By Meheretu Yonas, Luwieke Bosma and Frank van Steenbergen
Village-level Ecologically based Rodent Management is promoted by Rodent Green and MetaMeta Research. Please contact: myonas@metameta.nl
Background
Hygiene is arguably the more forgotten component in WASH. Within WASH, water and sanitation systems have received much attention and there have been important programs to promote hand washing and menstrual health and hygiene, rightly so. But several other dimensions of hygiene do not get the attention they deserve, in particular village pests that carry common diseases which they transmit to humans through direct contact, food contamination or other pathways.
Pest rodents (rats and mice) are important carriers of pathogens that cause diseases in humans and domestic animals. Different rodents have different behaviour and have different propensities to transmit those diseases. Some rodents, like the roof rat (Rattus rattus), prefer to live in the houses and storage areas. Other rodents may prefer the fields.
There are about 60 known diseases transmitted to humans and animals by rodents. Examples of diseases and parasites of public health importance include leptospirosis, salmonellosis, giardiasis, murine typhus (rickettsia), capillariasis and other helminths intermittently shed by rodents. For instance, salmonellosis is the cause of 25% of all diarrhoea cases worldwide. Leptospirosis affects more than one million people annually and cause more deaths than Ebola for instance. Refer ready reckoner table on some of the most common diseases at the end of the text (Table 1).
We advocate that integrating a Village Level Ecologically Based Rodent Management (vEBRM) approach with the activities of Water, Sanitation and Hygiene (WASH) helps improve nutrition, food safety and public health in the villages in Africa and Asia. vEBRM requires awareness and understanding of rodent habits and a change in people’s behaviour, as people often create the ideal conditions for rodents to multiply. Hence, vEBRM does not seek to just exterminate the rodents, but to control their access to food, their habitats, and movements and to make use of natural enemies (Fig. 1). Only in the end selective trapping and killing of rodents may be used to reduce the population. vEBRM discourages the use of chemical rodenticides which are harmful to humans/animals and the environment. vEBRM approaches seek to create a long-term rodent-free environment.
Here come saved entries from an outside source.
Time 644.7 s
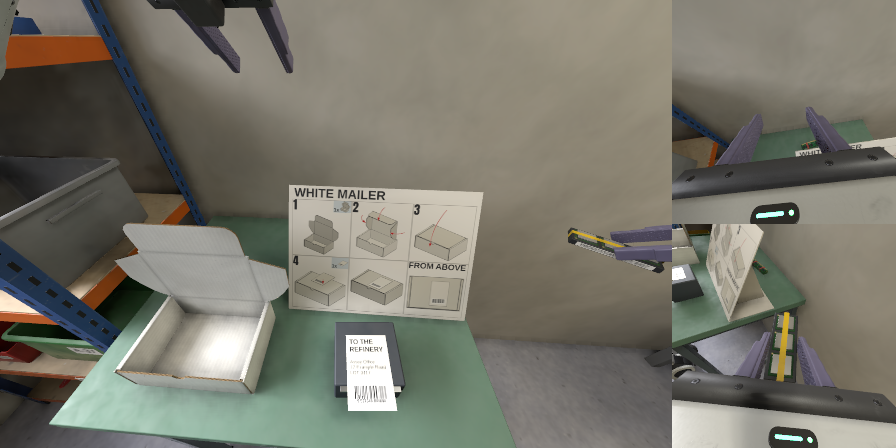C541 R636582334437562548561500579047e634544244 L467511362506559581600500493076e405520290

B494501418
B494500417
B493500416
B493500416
Here are three important aspects:
Aspect 1: Rodents damage and contaminate food. They are a major cause of human diseases through a multitude of transmission pathways and infect livestock as well. They may attack people, especially children and the elderly. They consume food stores, damage property and some rodents will spread bad smells and create annoying noise.
Rodent-associated food and public health issues are arguably one of the most neglected societal problems in the world. Rodents attack crops growing in the field and damage stored grains. Through their urine, body fluids and faeces they contaminate food and stored grains. This has a major impact on food security, nutrition, and food safety.
Rat-bite fever for instance is a zoonotic illness which is manifested by acute relapsing fever with migratory polyarthralgia (a medical condition where pain occurs in several joints of the body) (Table 1). People get rat bite fever if an infected rat or other rodent bites or scratches them. Other rodent carried diseases occur after exposure to the urine or other bodily secretions of an infected rodent. These secretions can be from the mouth, nose, or eyes. Diseases can also be transmitted through food or water that has been contaminated with rat faces or urine.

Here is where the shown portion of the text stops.